Vladimir_Nesov comments on Control and security

Vladimir_Nesov Oct 16, 2016, 3:44 PM
0 points
AF
This works as a subtle argument for security mindset in AI control (while not being framed as such). One issue is that it might deemphasize some AI control problems that are not analogous to practical security problems, like detailed value elicitation (where in security you formulate a few general principles and then give up). That is, the concept of {AI control problems that are analogous to security problems} might be close enough to the concept of {all AI control problems} to replace it in some people’s minds.
- paulfchristiano Oct 16, 2016, 6:55 PM
  0 points
  AF Parent
  It seems to me like failures of value learning can also be a security problem: if some gap between the AI’s values and the human values is going to cause trouble, the trouble is most likely to show up in some adversarially-crafted setting.
  
  I do agree that this is not closely analogous to security problems that cause trouble today.
  
  I also agree that sorting out how to do value elicitation in the long-run is not really a short-term security problem, but I am also somewhat skeptical that it is a critical control problem.

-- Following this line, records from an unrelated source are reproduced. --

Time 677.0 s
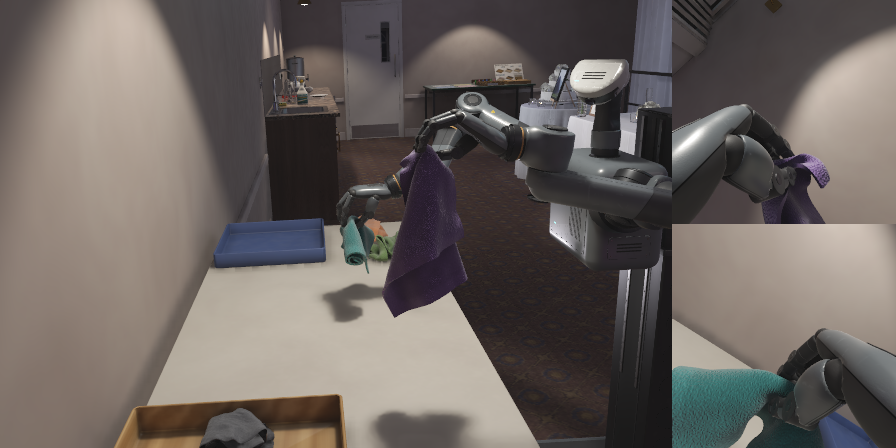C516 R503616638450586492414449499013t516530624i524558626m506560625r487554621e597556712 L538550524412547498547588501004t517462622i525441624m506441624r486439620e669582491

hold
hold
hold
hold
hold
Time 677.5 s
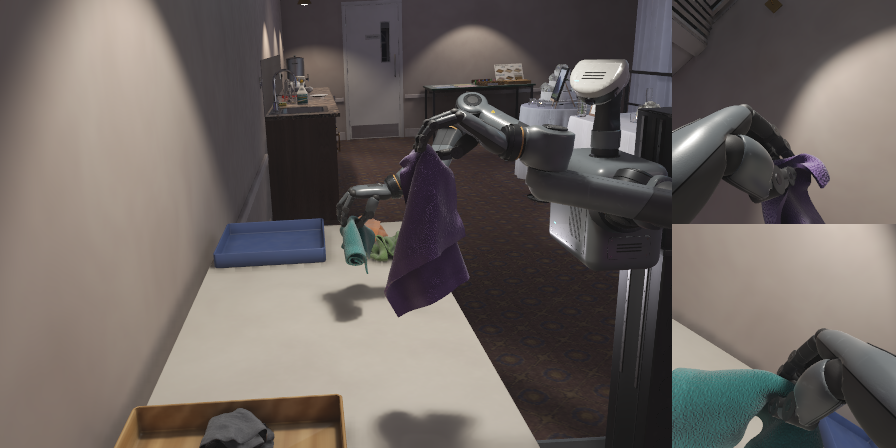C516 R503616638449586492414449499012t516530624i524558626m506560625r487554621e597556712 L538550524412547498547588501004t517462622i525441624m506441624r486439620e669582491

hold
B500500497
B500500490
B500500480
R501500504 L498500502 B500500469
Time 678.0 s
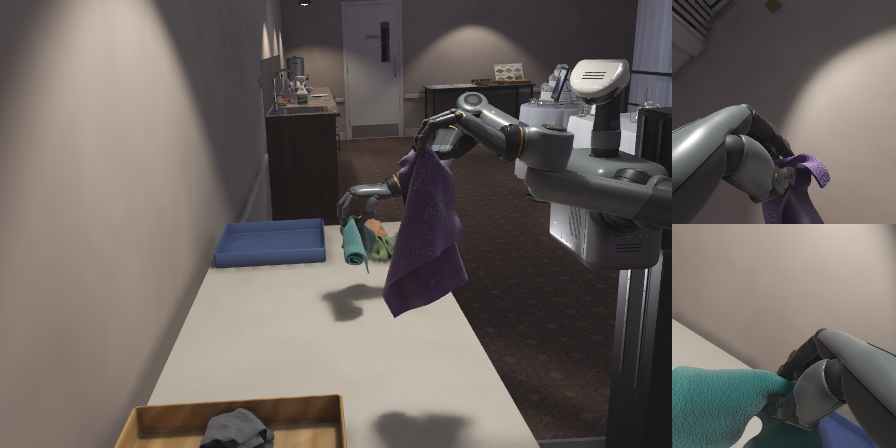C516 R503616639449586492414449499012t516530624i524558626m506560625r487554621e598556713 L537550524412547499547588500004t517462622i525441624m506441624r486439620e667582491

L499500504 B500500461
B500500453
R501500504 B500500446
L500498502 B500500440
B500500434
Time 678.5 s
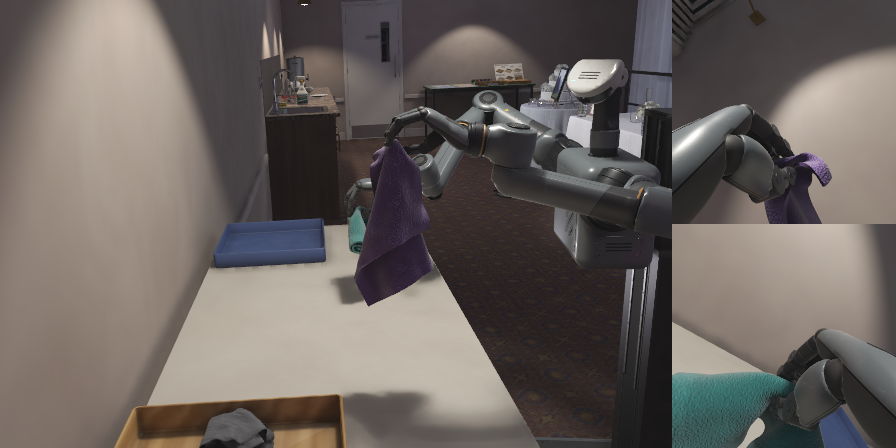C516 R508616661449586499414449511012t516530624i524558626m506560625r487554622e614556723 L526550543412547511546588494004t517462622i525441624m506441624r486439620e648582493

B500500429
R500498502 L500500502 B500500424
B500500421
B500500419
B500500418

I think that the main important thing is that our AI systems learn to behave effectively in the world while allowing us to maintain effective control over their future behavior, and a failure of this property (e.g. because the AI has a bad conception of “effective control”) is likely to be a security problem.
  - Vladimir_Nesov Oct 17, 2016, 9:34 AM
    0 points
    AF Parent
    I think that the main important thing is that our AI systems learn to behave effectively in the world while allowing us to maintain effective control over their future behavior
    
    This does seem sufficient to solve the immediate problem of AI risk, without compromising the potential for optimizing the world with our detailed values, provided
    
    The line between “us” that maintain control and the AI design is sufficiently blurred (via learning, uploading, prediction etc., to remove the overhead of dealing with physical humans)
    “Behave effectively” includes capability to disable potential misaligned AIs in the wild
    “Effective control” allows replacing whatever the AI is doing with something else at any level of detail.
    
    The advantage of introducing the concept of detailed values of the AI in the initial design is that it protects the setup from manipulation by the AI. If we don’t do that, the control problem becomes much more complicated. In the approach you are talking about, initially there are no explicitly formulated detailed values, only instrumental skills and humans.
    
    So it’s a tradeoff: solving the value elicitation/use problem makes AIs easier to control, but if it’s possible to control an AI anyway, the problem could initially remain unsolved. I’m skeptical that it’s possible to control an AI other than by giving it completely defined values (so that it learns further details by further examining the fixed definition), if that AI is capable enough to prevent AI risk from other AIs.